Two high schools in the Anaheim Union High School District will install sensors to discourage students from using vaping devices on the campuses.
Cypress and Loara high schools will install the sensors in their student bathrooms and locker rooms.
“The sensors are connected to apps on our administrators’ phones,” Assistant Superintendent of Educational Services Jaron Fried said at a March board meeting approving the sensors. “So if something alerts, they notice right away — they can go to the restrooms. If they don’t get there in time, they have access to cameras to see when students entered or left the restrooms.”

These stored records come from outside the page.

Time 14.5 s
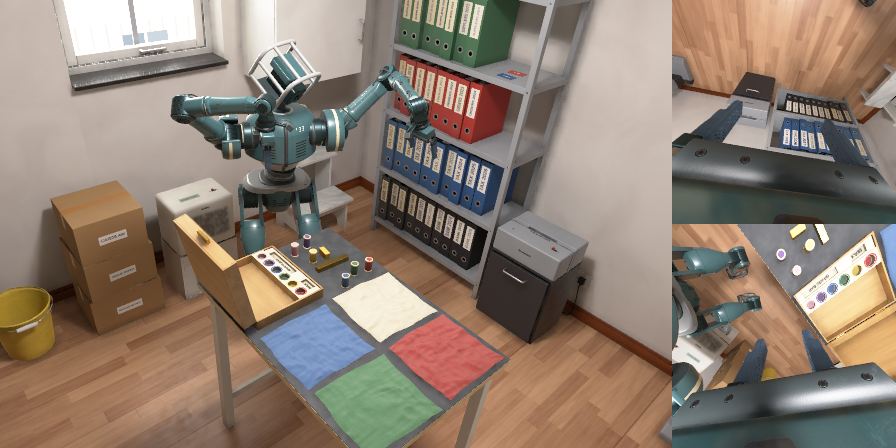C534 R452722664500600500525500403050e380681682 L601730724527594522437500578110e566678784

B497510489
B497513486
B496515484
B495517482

The HALO smart sensors the district will buy and install can give school officials alerts on their phones when they detect vaping or other tobacco products and certain loud noises such as gunshots or fights. The company behind the sensors says it can detect when they are tampered with and when vaping is attempted to be masked with aerosols such as cologne.
Robert Saldivar, the district’s executive director of educational services, said all bathrooms have cameras outside them. Because the sensors integrate into the existing camera system, school officials will be able to identify who was in the restroom when the sensor went off by seeing who entered or left.

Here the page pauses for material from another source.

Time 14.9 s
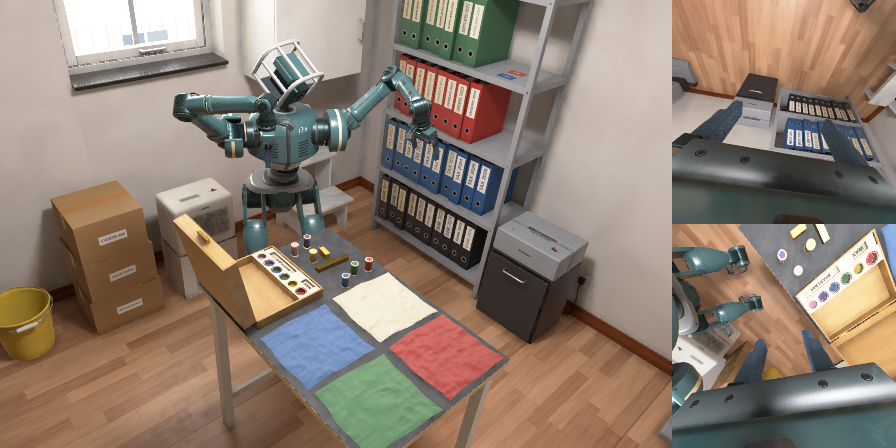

The sensors don’t record audio or video, according to the company’s webpage.
The equipment will cost the district $75,120 to install. The district will spend about $4,000 annually on the systems at both schools.

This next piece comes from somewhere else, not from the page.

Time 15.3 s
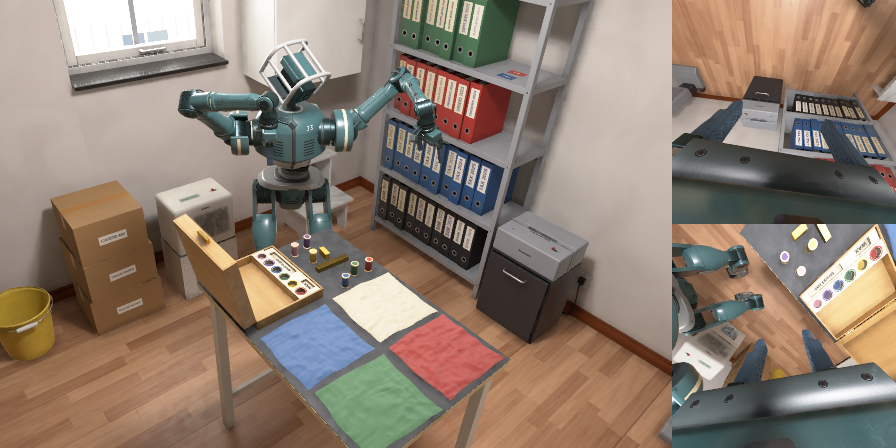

Fried said if the program is successful, and if the board wishes, the district will be able to install the sensors throughout its campuses. Fried said the district once used dogs, but those were only on campuses once a month.
“This is every day,” Fried said.
John Bautista, a spokesperson for the district, said the sensors have not been installed yet at the schools and there is no additional information to share at this time.
The HALO sensors have been installed at schools throughout the country over recent years to crack down on vaping use.
E-cigarettes remain the most commonly used tobacco product among children in the United States, according to a survey from the Centers for Disease Control and Prevention and the Food and Drug Administration, and about 1.2 million U.S. students in high school use e-cigarettes or almost 8% of all students.